Stupid article
May 10, 2007
There’s a really badly written article called Sun hopes for Linux-like Solaris over at ZDnet in Australia.
It would appear from the article that Sun can’t use “Linux tools” such as bash, because they’re GPL and Solaris isn’t. For one – bash isn’t a Linux tool. Secondly, Sun ships bash. What sort of morons write this garbage (the article, not bash)?
There’s a kernel (no pun intended) of truth in the article, though you have to think a bit laterally sometimes to detect it. It seems to be talking about the currently Sun-internal Project Indiana.

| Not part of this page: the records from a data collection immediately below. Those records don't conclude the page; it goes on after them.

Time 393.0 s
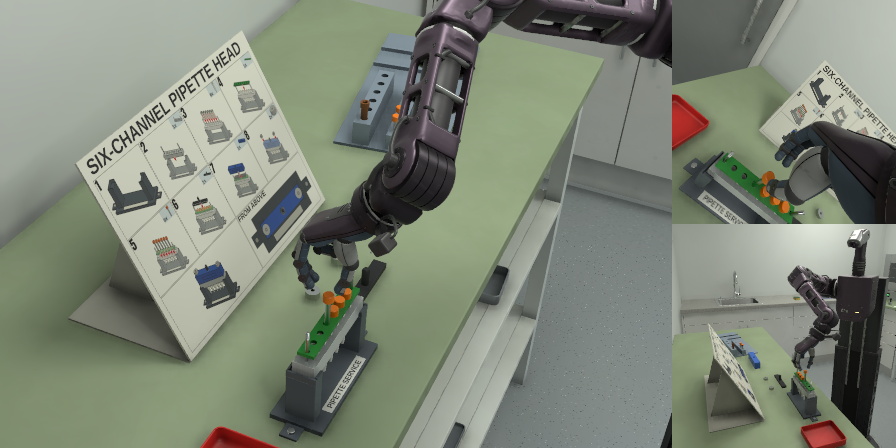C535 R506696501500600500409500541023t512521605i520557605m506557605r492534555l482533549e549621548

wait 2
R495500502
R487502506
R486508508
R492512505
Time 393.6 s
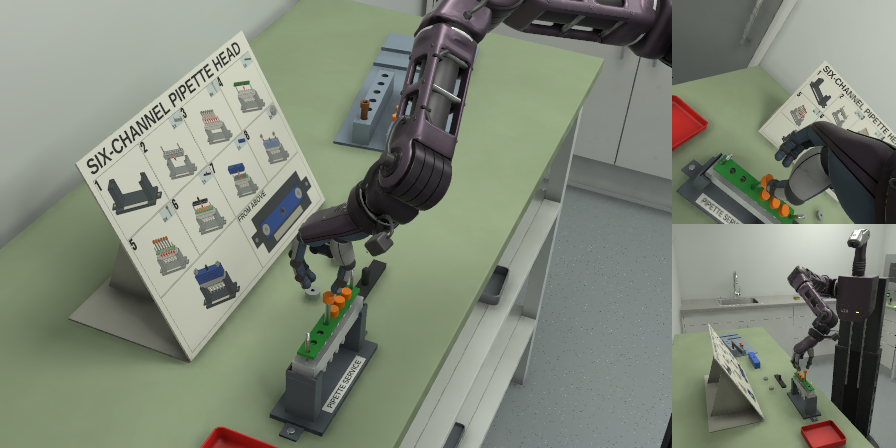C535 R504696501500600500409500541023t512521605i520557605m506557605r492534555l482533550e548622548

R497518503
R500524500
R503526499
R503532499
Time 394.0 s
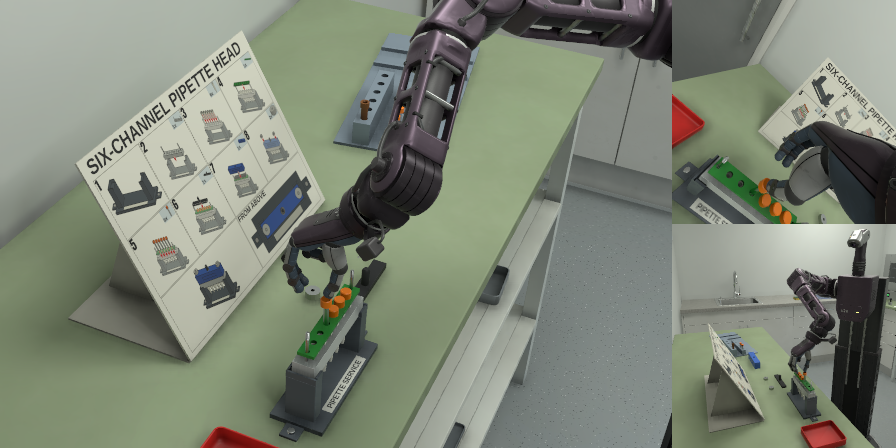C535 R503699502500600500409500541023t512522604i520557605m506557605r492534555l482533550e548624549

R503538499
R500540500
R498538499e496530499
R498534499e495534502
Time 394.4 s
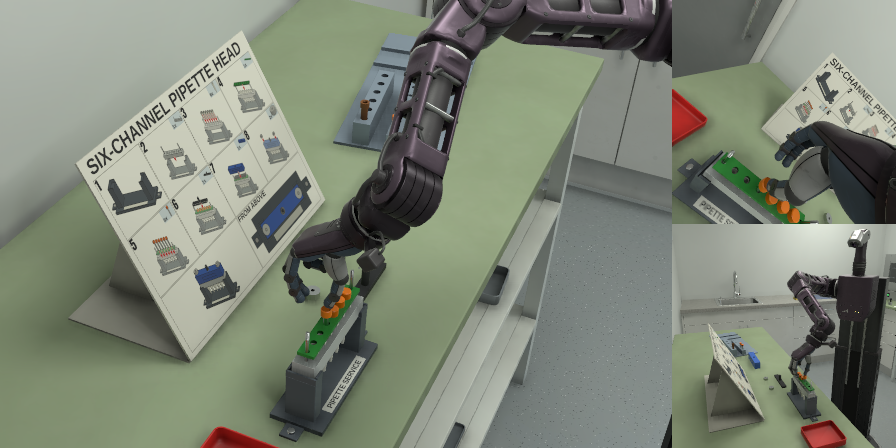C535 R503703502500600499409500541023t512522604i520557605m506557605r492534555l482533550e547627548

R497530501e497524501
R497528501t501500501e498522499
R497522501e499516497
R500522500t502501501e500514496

Sun’s packaging (which they inherited from SysV) indeed sucks and needs fixing. But Linux has sucky packaging systems too – step forward rpm and say corrupt DB environment.
Sun’s contributed massive amounts of code to GNOME, and GNOME ships with Solaris 10. Nothing to change there then.
Sun’s hardware support for x86 isn’t good enough, although it is getting much better. Sun’s hardware compatibility list is however a poor indicator of what works and what doesn’t – it doesn’t include SATA chipsets that Sun use in the Thumper for instance.
It is hard to see how they’d be able to merge any code (ignoring licensing issues) from Linux in to address considering the different driver models and Linux’s cavalier approach to interface stability. But they have got versions of FreeBSD’s drivers in Solaris 10 already, so perhaps it is possible. More drivers would be good.
I think there’s some changes in Sun Studio 12 so that the tools support gcc flags. I’m not overly convinced that’s a good idea, but they’ve not broken any existing argument handling, so that’s fine by me.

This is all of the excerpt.